I wish you people would quit talking about Ms - too close to home in La. After this Dammed Yankee(me) - we don't need too many more - the place will get too crowded.

I remember in the 70's when Slidell, La and someplace in Arizona (Prescot?) went back and forth for no. one in the nation for new housing starts.

Move to Nevada - I have relatives outside Reno - nice place.
 
http://www.mississippi.org/retire/

What do you MS guys think about the recommendations the above site gives?
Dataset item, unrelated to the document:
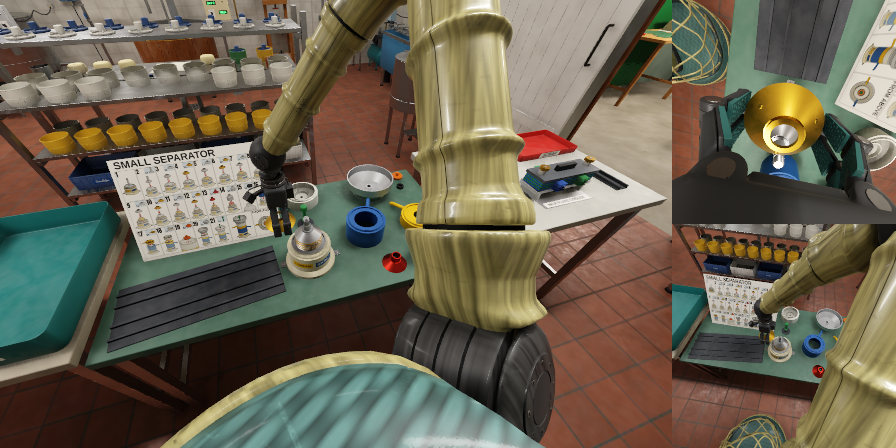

I have lived in Meridian, MS most of my life and plan to retire here. For a city of 40k people, you can't beat the health care. Three hospitals that serves east MS and west AL. But if I were considering relocating to MS I would consider Hattiesburg. The city is slightly larger than here and has alot more going on.  Several golf courses, Univ of Southern MS located there and very nice subdivisions at affordable prices. 2 hours from New Orleans and about 2.5 hours to Destin, FL. Good location to retire. Thats my pr statement for the day! 8)
 
...There have been problems in race relations all over the country, not just in the South.
Polloloco, my post made absolutely no reference to race relations in MS. I'm not sure what triggered your response.

My point was simply that I found life in MS to be significantly behind the times and not necessarily in a positive way. It is not an area that I would choose as a retirement destination. Admittedly, my experience is dated by several years, but things don't change very rapidly in the Deep South.